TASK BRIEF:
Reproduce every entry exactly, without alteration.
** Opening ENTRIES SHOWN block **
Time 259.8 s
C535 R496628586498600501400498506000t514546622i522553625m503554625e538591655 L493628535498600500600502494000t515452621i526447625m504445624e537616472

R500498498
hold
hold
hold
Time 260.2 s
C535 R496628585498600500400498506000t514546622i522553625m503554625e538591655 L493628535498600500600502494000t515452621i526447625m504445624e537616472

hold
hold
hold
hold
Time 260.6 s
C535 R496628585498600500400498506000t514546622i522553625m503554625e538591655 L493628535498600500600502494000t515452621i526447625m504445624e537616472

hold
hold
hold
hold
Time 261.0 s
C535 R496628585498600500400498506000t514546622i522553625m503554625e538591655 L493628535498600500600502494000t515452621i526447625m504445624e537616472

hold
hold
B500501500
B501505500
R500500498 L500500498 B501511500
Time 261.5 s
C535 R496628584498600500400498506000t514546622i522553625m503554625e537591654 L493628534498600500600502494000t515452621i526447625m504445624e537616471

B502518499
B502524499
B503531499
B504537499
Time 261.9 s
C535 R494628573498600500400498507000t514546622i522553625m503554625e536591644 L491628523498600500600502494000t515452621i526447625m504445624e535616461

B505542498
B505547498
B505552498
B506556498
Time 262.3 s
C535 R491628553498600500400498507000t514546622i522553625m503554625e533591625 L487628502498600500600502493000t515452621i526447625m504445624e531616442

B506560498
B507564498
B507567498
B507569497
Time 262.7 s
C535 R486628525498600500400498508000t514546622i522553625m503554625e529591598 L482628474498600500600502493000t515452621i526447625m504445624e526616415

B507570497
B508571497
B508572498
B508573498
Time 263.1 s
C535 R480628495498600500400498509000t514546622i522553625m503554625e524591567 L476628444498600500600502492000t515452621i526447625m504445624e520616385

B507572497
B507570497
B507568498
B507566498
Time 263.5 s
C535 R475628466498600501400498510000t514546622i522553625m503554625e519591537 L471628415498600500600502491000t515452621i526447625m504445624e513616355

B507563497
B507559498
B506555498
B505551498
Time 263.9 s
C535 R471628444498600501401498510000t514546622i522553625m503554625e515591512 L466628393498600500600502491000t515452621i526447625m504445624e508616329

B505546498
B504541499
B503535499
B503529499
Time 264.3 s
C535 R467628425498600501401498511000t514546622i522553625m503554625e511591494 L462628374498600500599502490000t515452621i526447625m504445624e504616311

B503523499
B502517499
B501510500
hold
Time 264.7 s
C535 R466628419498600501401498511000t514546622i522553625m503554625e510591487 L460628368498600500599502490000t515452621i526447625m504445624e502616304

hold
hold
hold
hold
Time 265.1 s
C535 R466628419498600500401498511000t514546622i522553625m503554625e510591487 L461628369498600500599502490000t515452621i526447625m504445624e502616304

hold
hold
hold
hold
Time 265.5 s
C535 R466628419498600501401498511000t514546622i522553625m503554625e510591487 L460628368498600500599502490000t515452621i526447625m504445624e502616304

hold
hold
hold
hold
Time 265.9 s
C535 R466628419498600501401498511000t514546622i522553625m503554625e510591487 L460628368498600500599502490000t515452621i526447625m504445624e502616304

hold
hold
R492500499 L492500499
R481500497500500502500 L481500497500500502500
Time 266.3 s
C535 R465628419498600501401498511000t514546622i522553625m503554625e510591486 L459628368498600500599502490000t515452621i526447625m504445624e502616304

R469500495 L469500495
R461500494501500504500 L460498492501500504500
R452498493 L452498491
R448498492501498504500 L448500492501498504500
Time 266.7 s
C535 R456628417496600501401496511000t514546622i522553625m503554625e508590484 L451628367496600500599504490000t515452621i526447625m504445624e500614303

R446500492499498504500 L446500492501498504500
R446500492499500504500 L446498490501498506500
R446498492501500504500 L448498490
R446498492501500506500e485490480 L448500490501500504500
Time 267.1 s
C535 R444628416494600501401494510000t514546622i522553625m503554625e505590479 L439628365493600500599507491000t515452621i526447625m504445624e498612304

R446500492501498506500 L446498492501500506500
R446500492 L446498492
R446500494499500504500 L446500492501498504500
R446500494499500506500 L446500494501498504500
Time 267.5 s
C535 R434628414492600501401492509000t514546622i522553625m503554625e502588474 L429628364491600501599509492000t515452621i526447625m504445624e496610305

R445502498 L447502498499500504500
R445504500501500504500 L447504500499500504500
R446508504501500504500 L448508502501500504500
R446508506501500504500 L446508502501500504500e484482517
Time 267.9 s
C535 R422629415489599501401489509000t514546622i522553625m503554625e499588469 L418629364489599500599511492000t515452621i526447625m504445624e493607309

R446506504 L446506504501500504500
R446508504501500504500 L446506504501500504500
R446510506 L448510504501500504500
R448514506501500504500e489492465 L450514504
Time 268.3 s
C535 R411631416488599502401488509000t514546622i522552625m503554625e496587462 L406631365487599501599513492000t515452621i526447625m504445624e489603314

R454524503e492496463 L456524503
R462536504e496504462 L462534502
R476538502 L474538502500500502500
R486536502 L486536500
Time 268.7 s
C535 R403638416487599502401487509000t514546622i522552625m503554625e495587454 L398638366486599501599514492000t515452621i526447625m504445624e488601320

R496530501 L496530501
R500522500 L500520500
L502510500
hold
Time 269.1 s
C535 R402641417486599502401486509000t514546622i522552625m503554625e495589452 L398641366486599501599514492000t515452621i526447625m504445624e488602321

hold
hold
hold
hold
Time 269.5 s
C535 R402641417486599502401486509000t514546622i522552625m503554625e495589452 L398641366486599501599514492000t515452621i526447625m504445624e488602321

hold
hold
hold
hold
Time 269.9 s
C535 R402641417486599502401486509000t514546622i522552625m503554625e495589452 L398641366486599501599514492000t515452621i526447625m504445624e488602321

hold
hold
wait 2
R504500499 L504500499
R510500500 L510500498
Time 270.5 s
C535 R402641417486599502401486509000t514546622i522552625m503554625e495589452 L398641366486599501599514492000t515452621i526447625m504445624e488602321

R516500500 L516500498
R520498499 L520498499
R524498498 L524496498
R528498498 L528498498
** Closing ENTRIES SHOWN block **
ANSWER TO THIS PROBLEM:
Time 259.8 s
C535 R496628586498600501400498506000t514546622i522553625m503554625e538591655 L493628535498600500600502494000t515452621i526447625m504445624e537616472

R500498498
hold
hold
hold
Time 260.2 s
C535 R496628585498600500400498506000t514546622i522553625m503554625e538591655 L493628535498600500600502494000t515452621i526447625m504445624e537616472

hold
hold
hold
hold
Time 260.6 s
C535 R496628585498600500400498506000t514546622i522553625m503554625e538591655 L493628535498600500600502494000t515452621i526447625m504445624e537616472

hold
hold
hold
hold
Time 261.0 s
C535 R496628585498600500400498506000t514546622i522553625m503554625e538591655 L493628535498600500600502494000t515452621i526447625m504445624e537616472

hold
hold
B500501500
B501505500
R500500498 L500500498 B501511500
Time 261.5 s
C535 R496628584498600500400498506000t514546622i522553625m503554625e537591654 L493628534498600500600502494000t515452621i526447625m504445624e537616471

B502518499
B502524499
B503531499
B504537499
Time 261.9 s
C535 R494628573498600500400498507000t514546622i522553625m503554625e536591644 L491628523498600500600502494000t515452621i526447625m504445624e535616461

B505542498
B505547498
B505552498
B506556498
Time 262.3 s
C535 R491628553498600500400498507000t514546622i522553625m503554625e533591625 L487628502498600500600502493000t515452621i526447625m504445624e531616442

B506560498
B507564498
B507567498
B507569497
Time 262.7 s
C535 R486628525498600500400498508000t514546622i522553625m503554625e529591598 L482628474498600500600502493000t515452621i526447625m504445624e526616415

B507570497
B508571497
B508572498
B508573498
Time 263.1 s
C535 R480628495498600500400498509000t514546622i522553625m503554625e524591567 L476628444498600500600502492000t515452621i526447625m504445624e520616385

B507572497
B507570497
B507568498
B507566498
Time 263.5 s
C535 R475628466498600501400498510000t514546622i522553625m503554625e519591537 L471628415498600500600502491000t515452621i526447625m504445624e513616355

B507563497
B507559498
B506555498
B505551498
Time 263.9 s
C535 R471628444498600501401498510000t514546622i522553625m503554625e515591512 L466628393498600500600502491000t515452621i526447625m504445624e508616329

B505546498
B504541499
B503535499
B503529499
Time 264.3 s
C535 R467628425498600501401498511000t514546622i522553625m503554625e511591494 L462628374498600500599502490000t515452621i526447625m504445624e504616311

B503523499
B502517499
B501510500
hold
Time 264.7 s
C535 R466628419498600501401498511000t514546622i522553625m503554625e510591487 L460628368498600500599502490000t515452621i526447625m504445624e502616304

hold
hold
hold
hold
Time 265.1 s
C535 R466628419498600500401498511000t514546622i522553625m503554625e510591487 L461628369498600500599502490000t515452621i526447625m504445624e502616304

hold
hold
hold
hold
Time 265.5 s
C535 R466628419498600501401498511000t514546622i522553625m503554625e510591487 L460628368498600500599502490000t515452621i526447625m504445624e502616304

hold
hold
hold
hold
Time 265.9 s
C535 R466628419498600501401498511000t514546622i522553625m503554625e510591487 L460628368498600500599502490000t515452621i526447625m504445624e502616304

hold
hold
R492500499 L492500499
R481500497500500502500 L481500497500500502500
Time 266.3 s
C535 R465628419498600501401498511000t514546622i522553625m503554625e510591486 L459628368498600500599502490000t515452621i526447625m504445624e502616304

R469500495 L469500495
R461500494501500504500 L460498492501500504500
R452498493 L452498491
R448498492501498504500 L448500492501498504500
Time 266.7 s
C535 R456628417496600501401496511000t514546622i522553625m503554625e508590484 L451628367496600500599504490000t515452621i526447625m504445624e500614303

R446500492499498504500 L446500492501498504500
R446500492499500504500 L446498490501498506500
R446498492501500504500 L448498490
R446498492501500506500e485490480 L448500490501500504500
Time 267.1 s
C535 R444628416494600501401494510000t514546622i522553625m503554625e505590479 L439628365493600500599507491000t515452621i526447625m504445624e498612304

R446500492501498506500 L446498492501500506500
R446500492 L446498492
R446500494499500504500 L446500492501498504500
R446500494499500506500 L446500494501498504500
Time 267.5 s
C535 R434628414492600501401492509000t514546622i522553625m503554625e502588474 L429628364491600501599509492000t515452621i526447625m504445624e496610305

R445502498 L447502498499500504500
R445504500501500504500 L447504500499500504500
R446508504501500504500 L448508502501500504500
R446508506501500504500 L446508502501500504500e484482517
Time 267.9 s
C535 R422629415489599501401489509000t514546622i522553625m503554625e499588469 L418629364489599500599511492000t515452621i526447625m504445624e493607309

R446506504 L446506504501500504500
R446508504501500504500 L446506504501500504500
R446510506 L448510504501500504500
R448514506501500504500e489492465 L450514504
Time 268.3 s
C535 R411631416488599502401488509000t514546622i522552625m503554625e496587462 L406631365487599501599513492000t515452621i526447625m504445624e489603314

R454524503e492496463 L456524503
R462536504e496504462 L462534502
R476538502 L474538502500500502500
R486536502 L486536500
Time 268.7 s
C535 R403638416487599502401487509000t514546622i522552625m503554625e495587454 L398638366486599501599514492000t515452621i526447625m504445624e488601320

R496530501 L496530501
R500522500 L500520500
L502510500
hold
Time 269.1 s
C535 R402641417486599502401486509000t514546622i522552625m503554625e495589452 L398641366486599501599514492000t515452621i526447625m504445624e488602321

hold
hold
hold
hold
Time 269.5 s
C535 R402641417486599502401486509000t514546622i522552625m503554625e495589452 L398641366486599501599514492000t515452621i526447625m504445624e488602321

hold
hold
hold
hold
Time 269.9 s
C535 R402641417486599502401486509000t514546622i522552625m503554625e495589452 L398641366486599501599514492000t515452621i526447625m504445624e488602321

hold
hold
wait 2
R504500499 L504500499
R510500500 L510500498
Time 270.5 s
C535 R402641417486599502401486509000t514546622i522552625m503554625e495589452 L398641366486599501599514492000t515452621i526447625m504445624e488602321

R516500500 L516500498
R520498499 L520498499
R524498498 L524496498
R528498498 L528498498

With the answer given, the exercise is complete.